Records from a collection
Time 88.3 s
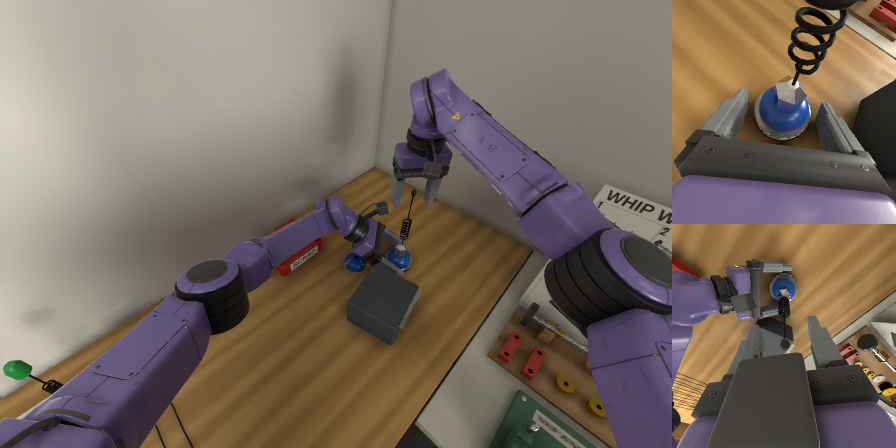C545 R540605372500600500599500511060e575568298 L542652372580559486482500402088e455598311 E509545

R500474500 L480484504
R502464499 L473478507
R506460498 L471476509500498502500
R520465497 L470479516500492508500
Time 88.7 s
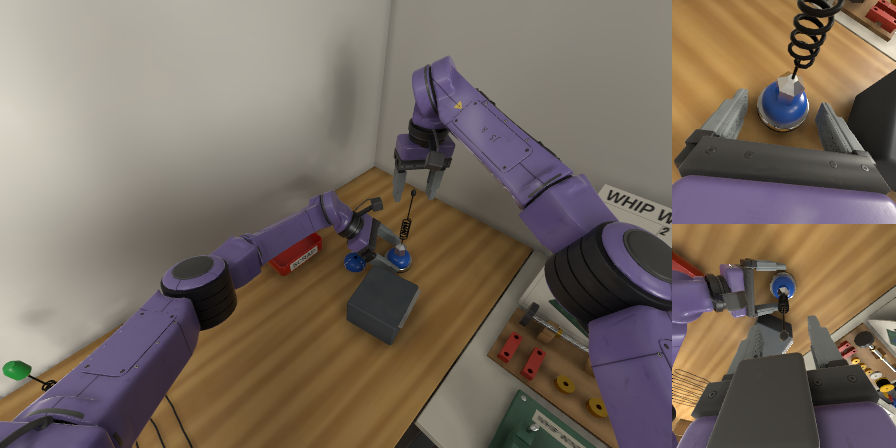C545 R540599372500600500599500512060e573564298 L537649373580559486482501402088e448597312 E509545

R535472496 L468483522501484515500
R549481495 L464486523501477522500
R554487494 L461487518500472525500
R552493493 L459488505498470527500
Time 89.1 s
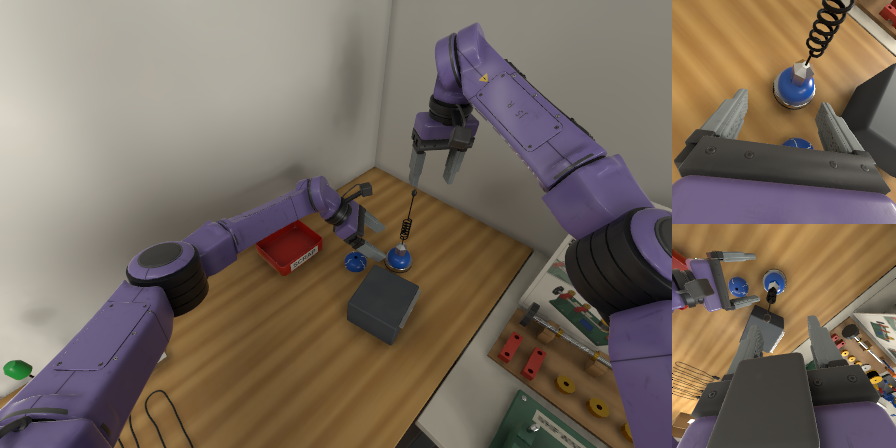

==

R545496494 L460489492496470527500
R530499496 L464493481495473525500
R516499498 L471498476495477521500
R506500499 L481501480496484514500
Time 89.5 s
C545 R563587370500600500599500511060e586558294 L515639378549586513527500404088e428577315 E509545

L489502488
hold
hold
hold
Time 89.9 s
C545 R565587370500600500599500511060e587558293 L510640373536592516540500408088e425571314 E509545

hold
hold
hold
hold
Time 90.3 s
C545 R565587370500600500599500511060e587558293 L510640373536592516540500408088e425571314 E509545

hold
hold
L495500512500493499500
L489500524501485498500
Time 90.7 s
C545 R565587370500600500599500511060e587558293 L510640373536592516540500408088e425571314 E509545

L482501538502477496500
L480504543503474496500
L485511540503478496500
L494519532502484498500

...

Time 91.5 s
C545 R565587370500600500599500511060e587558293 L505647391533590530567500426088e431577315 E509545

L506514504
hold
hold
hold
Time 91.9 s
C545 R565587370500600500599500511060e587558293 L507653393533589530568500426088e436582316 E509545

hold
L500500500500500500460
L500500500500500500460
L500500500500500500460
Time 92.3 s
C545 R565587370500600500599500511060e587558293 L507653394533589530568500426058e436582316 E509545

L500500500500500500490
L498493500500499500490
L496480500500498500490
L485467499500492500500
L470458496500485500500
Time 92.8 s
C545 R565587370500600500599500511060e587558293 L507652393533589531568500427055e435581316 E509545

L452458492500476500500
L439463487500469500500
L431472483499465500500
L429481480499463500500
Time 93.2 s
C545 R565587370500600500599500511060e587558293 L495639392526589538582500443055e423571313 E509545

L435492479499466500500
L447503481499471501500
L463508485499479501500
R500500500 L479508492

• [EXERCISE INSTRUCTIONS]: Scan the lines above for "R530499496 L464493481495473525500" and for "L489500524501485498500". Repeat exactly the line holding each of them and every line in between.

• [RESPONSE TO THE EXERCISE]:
R530499496 L464493481495473525500
R516499498 L471498476495477521500
R506500499 L481501480496484514500
Time 89.5 s
C545 R563587370500600500599500511060e586558294 L515639378549586513527500404088e428577315 E509545

L489502488
hold
hold
hold
Time 89.9 s
C545 R565587370500600500599500511060e587558293 L510640373536592516540500408088e425571314 E509545

hold
hold
hold
hold
Time 90.3 s
C545 R565587370500600500599500511060e587558293 L510640373536592516540500408088e425571314 E509545

hold
hold
L495500512500493499500
L489500524501485498500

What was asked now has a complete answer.